Structure and Function of the Bacterial Primosome

细菌初级体的结构和功能

• 批准号: 10205080
• 负责人: James L Keck
• 金额: $ 27.77万
• 依托单位: UNIVERSITY OF WISCONSIN-MADISON
• 依托单位国家: 美国
• 财政年份: 2012
• 资助国家: 美国
• 起止时间: 2012-09-30 至 2022-06-30
• 项目状态: 已结题
• 来源: https://reporter.nih.gov/project-details/10205080
• 关键词: Antibiotics; Bacteria; Binding Proteins; Biochemical Genetics; Biochemistry; Biological; Cells; Complex; Cryoelectron Microscopy; Crystallization; DNA; DNA Double Strand Break; DNA Repair; DNA Structure; DNA biosynthesis; DNA replication fork; Data; Disease; DnaB helicase; Ensure; Escherichia coli; Genes; Genetic; Genome; Genomics; Goals; Health; Human; Individual; Knowledge; Life; Link; Longevity; Maintenance; Malignant - descriptor; Malignant Neoplasms; Maps; Mediating; Molecular; Organism; Pathogenicity; Pathway interactions; Plague; Process; Proteins; Reaction; Regulation; Research; Role; Site; Structure; Translating; crosslink; design; experimental study; gene function; genetic approach; helicase; in vivo; premature; programs; protein complex; recombinational repair; repaired; structural biology; tumor

DNA replication restart pathways reload cellular DNA replication complexes onto replication forks that have been prematurely abandoned. These pathways form an essential link between DNA repair (often recombinational repair) and replication. The proteins that drive these reactions, referred to as the primosome or the Replication Restart Proteins, must recognize the structures of abandoned replication forks and reload the DNA replication machinery specifically at these sites. This process is heavily regulated to ensure loading fidelity and to avoid over-replication that could arise from initiating replication at improper DNA structures. In spite of the broad biological importance of this process, the mechanisms underlying DNA replication restart and its regulation remain poorly understood. Additionally, the mechanisms by which replication restart pathways are integrated with core cellular DNA repair processes are currently unknown. Our proposal combines structural, biochemical, and genetic approaches to define the mechanisms of DNA replication restart in complementary ways. Our first overall objective of this application is to determine the structural mechanisms that govern DNA replication restart, from recognition of abandoned DNA replication forks, to primosome assembly, and finally to reloading the first component of the DNA replication machinery. Aim 1 takes advantage of our preliminary data to define structural snapshots of each step in DNA replication restart. Our second goal is to systematically define the genetic mechanisms that support DNA replication restart. Aim 2 will identify the genes that coordinate double-strand DNA break repair with replication restart and will define circumstances under which the major replication restart pathways are utilized in cells. Additionally, the mechanisms underlying replication restart suppressors will be examined.

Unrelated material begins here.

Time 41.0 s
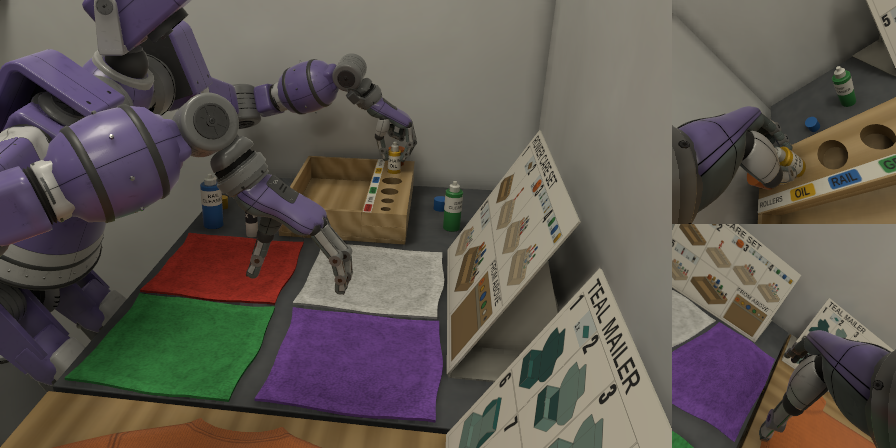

DNA复制重新启动途径将细胞DNA复制复制复合物重新复制到复制 过早废弃的叉子。这些途径在 DNA修复（通常是重组修复）和复制。驱动这些蛋白质的蛋白质 反应，称为原始体或复制重新启动蛋白质，必须识别 废弃复制叉的结构并重新加载DNA复制机械 特别是在这些站点。此过程受到严格的监管，以确保加载忠诚度和 避免因在不当DNA结构上启动复制而产生的过度复制。在 该过程的生物学重要性广泛，即DNA的基础机制 复制重新启动及其规定仍然很少理解。另外，该机制通过 哪些复制重新启动途径与核心细胞DNA修复过程集成在一起 目前未知。我们的建议结合了结构，生化和遗传方法 以互补的方式定义DNA复制的机制。我们的第一个整体 该应用的目的是确定控制DNA的结构机制 复制重新开始，从识别废弃的DNA复制叉到原始体 组装，最后重新加载DNA复制机制的第一个组件。目标1 利用我们的初步数据来定义DNA中每个步骤的结构快照 复制重新启动。我们的第二个目标是系统地定义 支持DNA复制重新启动。 AIM 2将识别协调双链DNA的基因 重新启动重新修复，并将定义专业的情况 复制重新启动途径用于细胞中。此外，机制 将检查复制重新启动抑制器。